W imieniu Porozumienia Organizacji Kombatanckich i Niepodległościowych w Krakowie wyrażam wielkie zdziwienie, że gen. Ryszard Kukliński nie zasłużył zdaniem prezydenta Andrzeja Dudy na Order Orła Białego - podkreślił w przesłanym w środę PAP oświadczeniu dr Jerzy Bukowski.
Prezydent Andrzej Duda ogłosił w środę listę 25 osób, które 11 listopada br. zostaną pośmiertnie odznaczone Orderem Orła Białego za zasługi dla polskiej niepodległości. Znaleźli się na niej m.in. Maria Skłodowska-Curie, Janusz Korczak, Władysław Reymont, Ignacy Daszyński i Roman Dmowski. Nazwiska odznaczonych prezydent podał, rozpoczynając posiedzenie Komitetu Narodowych Obchodów Setnej Rocznicy Odzyskania Niepodległości Rzeczypospolitej Polskiej.
Reprezentujący Porozumienie Organizacji Kombatanckich i Niepodległościowych w Krakowie (POKiN), b. reprezentant prasowy gen. Kuklińskiego dr Jerzy Bukowski - w przesłanym PAP oświadczeniu - wyraził "wielkie zdziwienie, że +pierwszy polskie oficer w NATO+, człowiek, który, jak stwierdził jeden z szefów CIA, zrobił najwięcej dla obalenia komunizmu nie zasłużył - zdaniem Prezydenta RP - na włączenie go do grona kawalerów Orderu Orła Białego".
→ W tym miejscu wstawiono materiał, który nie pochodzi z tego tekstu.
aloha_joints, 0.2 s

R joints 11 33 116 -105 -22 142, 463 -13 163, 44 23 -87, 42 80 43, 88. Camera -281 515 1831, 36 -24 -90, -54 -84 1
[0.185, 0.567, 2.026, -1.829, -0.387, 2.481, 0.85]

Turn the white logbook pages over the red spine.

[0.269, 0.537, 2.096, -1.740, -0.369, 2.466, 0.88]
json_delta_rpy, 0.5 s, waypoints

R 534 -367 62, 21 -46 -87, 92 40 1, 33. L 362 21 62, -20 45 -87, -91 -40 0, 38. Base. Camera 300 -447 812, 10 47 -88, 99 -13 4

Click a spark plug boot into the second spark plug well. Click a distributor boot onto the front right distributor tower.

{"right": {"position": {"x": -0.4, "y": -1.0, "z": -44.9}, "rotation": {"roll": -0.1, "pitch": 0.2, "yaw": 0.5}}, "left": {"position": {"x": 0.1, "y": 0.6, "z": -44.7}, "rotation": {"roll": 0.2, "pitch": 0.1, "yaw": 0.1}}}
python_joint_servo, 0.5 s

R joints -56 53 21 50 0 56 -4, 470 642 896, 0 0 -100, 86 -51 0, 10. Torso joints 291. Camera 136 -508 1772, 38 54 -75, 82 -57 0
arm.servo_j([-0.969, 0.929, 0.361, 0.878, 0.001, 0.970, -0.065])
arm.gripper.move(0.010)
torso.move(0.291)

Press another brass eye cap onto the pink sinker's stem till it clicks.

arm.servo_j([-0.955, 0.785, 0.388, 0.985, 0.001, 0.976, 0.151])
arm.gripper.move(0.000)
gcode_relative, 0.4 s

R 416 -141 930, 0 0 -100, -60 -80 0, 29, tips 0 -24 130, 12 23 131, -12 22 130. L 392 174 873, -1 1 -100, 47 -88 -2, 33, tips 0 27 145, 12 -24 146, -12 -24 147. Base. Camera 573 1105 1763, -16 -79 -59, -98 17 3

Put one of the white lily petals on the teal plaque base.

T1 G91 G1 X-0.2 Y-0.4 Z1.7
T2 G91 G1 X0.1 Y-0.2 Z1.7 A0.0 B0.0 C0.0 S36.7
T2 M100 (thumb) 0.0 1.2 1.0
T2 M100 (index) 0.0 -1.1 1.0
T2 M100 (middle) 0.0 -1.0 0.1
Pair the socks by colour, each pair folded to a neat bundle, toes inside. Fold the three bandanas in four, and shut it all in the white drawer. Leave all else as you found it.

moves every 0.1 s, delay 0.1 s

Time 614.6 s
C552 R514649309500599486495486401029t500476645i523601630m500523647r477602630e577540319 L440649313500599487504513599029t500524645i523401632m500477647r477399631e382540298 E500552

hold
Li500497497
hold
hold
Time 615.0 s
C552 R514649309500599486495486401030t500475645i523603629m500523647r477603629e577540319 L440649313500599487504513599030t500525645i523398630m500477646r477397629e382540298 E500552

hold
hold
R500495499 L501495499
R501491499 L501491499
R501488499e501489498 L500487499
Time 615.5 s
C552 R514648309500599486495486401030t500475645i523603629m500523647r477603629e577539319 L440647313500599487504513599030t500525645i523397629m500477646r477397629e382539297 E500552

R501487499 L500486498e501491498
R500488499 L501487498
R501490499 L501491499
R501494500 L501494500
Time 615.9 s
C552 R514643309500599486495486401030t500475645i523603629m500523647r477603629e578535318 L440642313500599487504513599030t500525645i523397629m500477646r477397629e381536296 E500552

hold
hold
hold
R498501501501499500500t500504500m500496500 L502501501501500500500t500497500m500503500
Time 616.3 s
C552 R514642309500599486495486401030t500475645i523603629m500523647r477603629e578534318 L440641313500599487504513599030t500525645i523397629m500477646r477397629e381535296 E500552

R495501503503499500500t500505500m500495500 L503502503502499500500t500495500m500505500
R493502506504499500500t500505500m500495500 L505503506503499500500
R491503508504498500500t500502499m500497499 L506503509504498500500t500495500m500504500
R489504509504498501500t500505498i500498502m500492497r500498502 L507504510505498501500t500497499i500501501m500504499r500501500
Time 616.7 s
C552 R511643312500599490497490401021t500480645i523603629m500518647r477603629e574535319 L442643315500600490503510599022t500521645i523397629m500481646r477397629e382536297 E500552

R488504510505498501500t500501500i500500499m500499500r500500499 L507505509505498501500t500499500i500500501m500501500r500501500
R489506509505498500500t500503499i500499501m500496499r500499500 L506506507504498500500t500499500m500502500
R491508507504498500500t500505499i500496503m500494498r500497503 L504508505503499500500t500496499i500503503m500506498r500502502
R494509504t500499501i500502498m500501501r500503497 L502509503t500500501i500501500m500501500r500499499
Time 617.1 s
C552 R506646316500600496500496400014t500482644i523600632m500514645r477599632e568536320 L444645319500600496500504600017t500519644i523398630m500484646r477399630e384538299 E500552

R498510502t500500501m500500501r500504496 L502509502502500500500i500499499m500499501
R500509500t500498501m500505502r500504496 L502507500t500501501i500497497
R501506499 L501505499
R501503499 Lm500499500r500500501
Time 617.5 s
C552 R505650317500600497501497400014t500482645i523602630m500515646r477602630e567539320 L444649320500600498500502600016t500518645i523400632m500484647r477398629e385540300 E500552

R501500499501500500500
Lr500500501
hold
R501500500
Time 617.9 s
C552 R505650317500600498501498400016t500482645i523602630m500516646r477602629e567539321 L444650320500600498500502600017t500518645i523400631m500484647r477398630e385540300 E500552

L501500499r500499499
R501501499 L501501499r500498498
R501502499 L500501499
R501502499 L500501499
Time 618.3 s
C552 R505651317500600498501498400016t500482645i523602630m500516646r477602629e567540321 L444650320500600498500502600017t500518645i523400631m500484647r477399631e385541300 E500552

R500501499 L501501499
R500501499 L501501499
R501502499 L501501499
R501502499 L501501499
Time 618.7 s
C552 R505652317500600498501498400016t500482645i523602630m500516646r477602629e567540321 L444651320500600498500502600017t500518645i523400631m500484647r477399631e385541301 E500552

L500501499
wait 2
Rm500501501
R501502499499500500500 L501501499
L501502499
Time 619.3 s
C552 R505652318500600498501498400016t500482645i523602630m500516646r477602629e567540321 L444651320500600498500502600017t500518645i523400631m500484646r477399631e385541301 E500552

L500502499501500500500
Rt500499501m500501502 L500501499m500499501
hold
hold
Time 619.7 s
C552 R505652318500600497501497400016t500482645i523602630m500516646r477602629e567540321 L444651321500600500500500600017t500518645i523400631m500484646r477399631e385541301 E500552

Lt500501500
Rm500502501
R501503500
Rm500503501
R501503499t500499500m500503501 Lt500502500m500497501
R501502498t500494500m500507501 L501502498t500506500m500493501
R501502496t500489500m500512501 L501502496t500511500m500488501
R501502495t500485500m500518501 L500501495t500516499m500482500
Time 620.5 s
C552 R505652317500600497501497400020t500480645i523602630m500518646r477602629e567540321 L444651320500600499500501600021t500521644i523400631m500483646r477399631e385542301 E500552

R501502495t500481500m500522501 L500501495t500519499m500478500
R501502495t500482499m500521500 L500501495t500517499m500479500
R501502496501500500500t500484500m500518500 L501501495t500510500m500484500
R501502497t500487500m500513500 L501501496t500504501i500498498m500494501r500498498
W ocenie Bukowskiego, "nie byłoby niepodległej Polski bez bohaterskiej misji, jakiej podjął się z czysto patriotycznych pobudek gen. Kukliński". "W wyniku nuklearnej hekatomby zniknęłaby ona z mapy Europy. Pominięcie go na liście osób, które na stulecie odzyskania przez nasz kraj niepodległości zostaną pośmiertnie uhonorowane najwyższym polskim odznaczeniem jest dla mnie równie smutne jak niezrozumiałe" - czytamy w oświadczeniu.
"Do 11 listopada jest jednak sporo czasu, mam więc nadzieję, że prezydent Andrzej Duda pochyli się jeszcze raz nad nie dającymi się przecenić zasługami człowieka, którego dwa lata temu awansował do stopnia generała brygady i uzna go za godnego posiadania Orderu Orła Białego" - dodał.
Ryszard Kukliński (1930-2004) służył w Ludowym Wojsku Polskim, był oficerem Sztabu Generalnego. W 1971 r. z własnej inicjatywy podjął współpracę z amerykańską Centralną Agencją Wywiadowczą (CIA). Pod pseudonimem Jack Strong dostarczał Amerykanom informacje o strategicznych planach Związku Sowieckiego i Układu Warszawskiego. Uprzedził ich m.in. o planowanym wprowadzeniu w Polsce stanu wojennego. Z 7 na 8 listopada 1981 r. pułkownik Kukliński został wraz z żoną i dwoma synami potajemnie wywieziony z Polski. W USA został ekspertem Departamentu Obrony i Departamentu Stanu. Otrzymał stopień pułkownika armii amerykańskiej i wysokie odznaczenie CIA.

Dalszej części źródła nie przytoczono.